Aku Berlindung dari Godaan Pengarang yang Terkutuk

Senin, 22 Agustus 2011 by: Forum Lingkar Pena


Cerpen Benny Arnas
Dimuat di Jawa Pos, Minggu, 21/08/11

Ia lebih mirip merpati betina yang sekarat. Tubuh belang tiga. Kepala dan paruhnya hijau tahi kuda. Kedua sayapnya putih salju. Ekornya merah kepiting.

WAJAHNYA YANG KERIPUT tampak letih seolah baru saja terbang dengan sekarung nostalgia di kepala. Ia menghampiri beranda rumah yang kami bangun dari setumpuk kata. Kata-kata itu direkatkan oleh mata pena. Pena pemberian Ibu. Pena Ibu.

Pena dengan tinta airmata, kata Ayah. Tangis Ibu adalah sungai cerita yang menjorok dekat pintu surga, lanjutnya. Jangan tanya mengapa airmatanya berubah menjadi mata air. Yang mampu kuendus adalah, ia bisa mengukur waktu keberadaanya di dunia. Memang ia diserang stroke ketika mendapati buku atas nama pengarang belia yang laris di pasaran adalah draf karangannya yang lama hilang. Namun Ibumu selalu mengatakan: Bukan haus pengakuan dan ketenaran yang menyulutnya pergi dari sastra. Bukan kekecewaan yang menyebabkannya meninggalkan kita. Bukan penyakit yang membuatnya mewarisi pena ajaib dengan aliran tinta tanpa batas. Ibu pergi karena menghormati Malaikat yang berulangkali mengajaknya tamasya ke angkasa.

Benarkah begitu?

Kata Ayah lagi, Malaikat itu menawari Ibu menjadi editor di sebuah penerbitan baru di sana. Katanya, buku-buku terbitannya kelak, concern mengulas etika berkarya. Tahukah kau, karena shock dengan semua kegilaan itu, Ayahmu ini mengidap penyakit jantung hingga sekarang!

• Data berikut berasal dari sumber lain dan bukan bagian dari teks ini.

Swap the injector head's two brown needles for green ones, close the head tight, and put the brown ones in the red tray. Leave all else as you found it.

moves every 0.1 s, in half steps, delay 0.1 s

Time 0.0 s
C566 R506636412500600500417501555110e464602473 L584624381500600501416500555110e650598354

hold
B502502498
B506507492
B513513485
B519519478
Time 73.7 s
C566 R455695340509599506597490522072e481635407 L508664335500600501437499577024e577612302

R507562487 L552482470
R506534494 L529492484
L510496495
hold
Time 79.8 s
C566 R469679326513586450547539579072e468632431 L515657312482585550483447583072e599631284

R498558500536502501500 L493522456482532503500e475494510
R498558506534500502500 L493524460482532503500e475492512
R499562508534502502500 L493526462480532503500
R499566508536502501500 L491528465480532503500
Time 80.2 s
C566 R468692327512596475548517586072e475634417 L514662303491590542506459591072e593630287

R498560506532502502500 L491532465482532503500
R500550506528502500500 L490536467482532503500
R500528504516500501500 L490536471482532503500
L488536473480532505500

Ah, bagiku, Ayah tengah membual. Aku percaya, Ibu pergi karena karya-karya Ayah, karena cerita dan sajak yang Ayah karang di meja belakang. Meja yang kini diberinama Meja Kenangan (Ayah sok melankolik dalam hal ini). Sungguh, bila hendak kuturutkan mimpi-mimpi yang bertandang ketika aku tidur di atas pukul dua malam, Ayahlah yang melenyapkan Ibu! Ayah selalu menyeret Ibu ke dalam cerita-ceritanya. Ayah bahkan tega-teganya mengikat Ibu dalam puisi-puisinya. Ia membuat frasa dan ungkapan untuk kemudian dilecutkan ke setiap bagian tubuh Ibu. Tanpa rasa bersalah, Ayah selalu menyiksa Ibu sebelum membangkitkannya lagi, menyiksanya lagi.... Begitu seterusnya. Ayah melakukan semua dengan begitu indah, tampak lembut, namun sesungguhnya menyakitkan!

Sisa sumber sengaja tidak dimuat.